China seems to block the signal, one of the latest popular encrypted messaging apps

TAIPEI: The Signal messaging app became unusable for many people in mainland China this week, stifling one of the last widely used messaging apps that could send and receive encrypted messages in the country without a virtual private network.

The government’s apparent move to block Signal intensifies its grip on public and private speech in China, where many messaging and social media apps, including Facebook,

Twitter and, more recently, the popular Clubhouse social audio platform, have been banned.

Signal users in mainland China began reporting problems Monday night with sending and receiving messages on the app. Using a virtual private network, or VPN, a tool that allows Internet users to bypass China’s elaborate web filtering system, solved those problems, leading users to conclude that the app had been blocked in China. .

Some also reported problems with registration, another common censorship practice that plagued Clubhouse last month, where users are unable to register with their phone numbers because the verification text code is never received.

The problems began on Sunday and included log breaks and network crashes, a person familiar with the matter said. The China Cyberspace Administration, the country’s internet regulator, did not immediately respond to a request for comment.
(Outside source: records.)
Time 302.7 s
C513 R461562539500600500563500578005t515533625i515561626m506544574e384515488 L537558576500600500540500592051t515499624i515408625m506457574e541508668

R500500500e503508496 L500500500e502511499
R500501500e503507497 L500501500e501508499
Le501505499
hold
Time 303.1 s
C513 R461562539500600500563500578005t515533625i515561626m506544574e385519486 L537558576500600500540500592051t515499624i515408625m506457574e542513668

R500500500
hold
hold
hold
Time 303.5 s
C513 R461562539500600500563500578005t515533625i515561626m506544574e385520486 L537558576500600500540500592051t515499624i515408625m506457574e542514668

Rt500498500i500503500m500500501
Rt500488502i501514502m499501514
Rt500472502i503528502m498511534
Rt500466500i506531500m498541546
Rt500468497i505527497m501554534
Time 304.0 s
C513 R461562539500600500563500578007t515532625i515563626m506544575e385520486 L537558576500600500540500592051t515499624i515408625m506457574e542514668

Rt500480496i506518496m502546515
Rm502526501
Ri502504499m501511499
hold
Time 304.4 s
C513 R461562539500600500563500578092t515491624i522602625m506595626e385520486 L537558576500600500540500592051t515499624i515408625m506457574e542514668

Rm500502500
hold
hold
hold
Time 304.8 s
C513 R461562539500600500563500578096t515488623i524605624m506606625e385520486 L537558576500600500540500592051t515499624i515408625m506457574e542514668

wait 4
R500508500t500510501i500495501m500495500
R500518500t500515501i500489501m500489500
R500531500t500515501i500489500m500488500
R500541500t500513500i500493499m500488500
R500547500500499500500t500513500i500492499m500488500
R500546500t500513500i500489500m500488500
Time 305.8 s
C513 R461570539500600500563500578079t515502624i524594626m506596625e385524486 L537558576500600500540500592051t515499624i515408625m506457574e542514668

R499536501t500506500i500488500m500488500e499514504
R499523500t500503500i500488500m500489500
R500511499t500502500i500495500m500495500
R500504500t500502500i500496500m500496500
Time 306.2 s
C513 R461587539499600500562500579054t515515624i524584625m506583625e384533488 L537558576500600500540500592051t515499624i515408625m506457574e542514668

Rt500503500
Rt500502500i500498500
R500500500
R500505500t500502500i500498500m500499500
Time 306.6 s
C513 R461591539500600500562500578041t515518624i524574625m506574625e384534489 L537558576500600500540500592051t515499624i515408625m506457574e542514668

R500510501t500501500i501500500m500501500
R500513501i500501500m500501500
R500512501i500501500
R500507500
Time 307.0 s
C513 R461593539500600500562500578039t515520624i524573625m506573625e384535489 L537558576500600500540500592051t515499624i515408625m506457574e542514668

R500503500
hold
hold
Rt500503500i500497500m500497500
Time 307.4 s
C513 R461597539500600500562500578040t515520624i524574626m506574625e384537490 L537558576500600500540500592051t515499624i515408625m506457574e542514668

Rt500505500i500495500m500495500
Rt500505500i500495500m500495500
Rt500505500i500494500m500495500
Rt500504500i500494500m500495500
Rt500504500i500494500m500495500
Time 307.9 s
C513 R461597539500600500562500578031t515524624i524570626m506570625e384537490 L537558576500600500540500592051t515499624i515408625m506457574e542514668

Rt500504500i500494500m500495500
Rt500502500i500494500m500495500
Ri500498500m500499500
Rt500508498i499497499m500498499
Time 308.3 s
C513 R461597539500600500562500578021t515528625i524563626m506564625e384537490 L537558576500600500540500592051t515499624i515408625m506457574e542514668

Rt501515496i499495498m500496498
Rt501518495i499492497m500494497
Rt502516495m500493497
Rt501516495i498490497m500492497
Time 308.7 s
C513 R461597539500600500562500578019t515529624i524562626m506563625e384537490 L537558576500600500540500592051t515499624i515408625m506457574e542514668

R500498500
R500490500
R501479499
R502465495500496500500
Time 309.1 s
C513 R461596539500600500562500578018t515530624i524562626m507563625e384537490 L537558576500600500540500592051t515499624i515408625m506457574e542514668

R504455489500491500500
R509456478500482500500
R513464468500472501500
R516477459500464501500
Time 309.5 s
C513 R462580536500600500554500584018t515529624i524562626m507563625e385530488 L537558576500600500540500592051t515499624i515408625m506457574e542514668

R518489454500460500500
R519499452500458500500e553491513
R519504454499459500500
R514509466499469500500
On Tuesday, China’s Foreign Ministry referred a question about the apparent ban to the relevant department, but said that the Internet in China is open and the government administers the Internet in accordance with the law.

Signal uses end-to-end encryption, which prevents third-party access to communications between sender and receiver. It includes features such as message and media disappearance, and has been touted as a tool for secure and private communication. Similar encrypted messaging apps, like Facebook Inc.’s Telegram and WhatsApp, are also inaccessible in China without a VPN.

The signal rose in popularity last year among Chinese users after the US administration said it would ban WeChat.,

China’s most popular messaging app, operated by Tencent Holdings Ltd. Downloads also spiked in Hong Kong after lawmakers passed national security legislation, cracking down on pro-democracy protests.

WeChat uses client-to-server encryption, giving Tencent full access to data between senders and recipients. The app is ubiquitous in China and largely a necessity for everyday life through its messaging and payment services. He is also known for his censorship of sensitive matters, such as political criticism or during the coronavirus outbreak in Wuhan.

In February, Chinese censors blocked Clubhouse after the app began to gain traction in the country and sparked discussions on sensitive topics generally restricted in China, such as the treatment of Uighur Muslims in China or the Tiananmen Square protests.

“It has always been a surprise that Signal has lasted so long, given that the purpose of the application is to facilitate encrypted communications.”

– James Griffiths, author of ‘The Great Firewall of China: How to Build and Control an Alternative Version of the Internet’

As with Clubhouse, some saw the loss of Signal as inevitable due to China’s expansive censorship apparatus and tightening of controls over its Internet users.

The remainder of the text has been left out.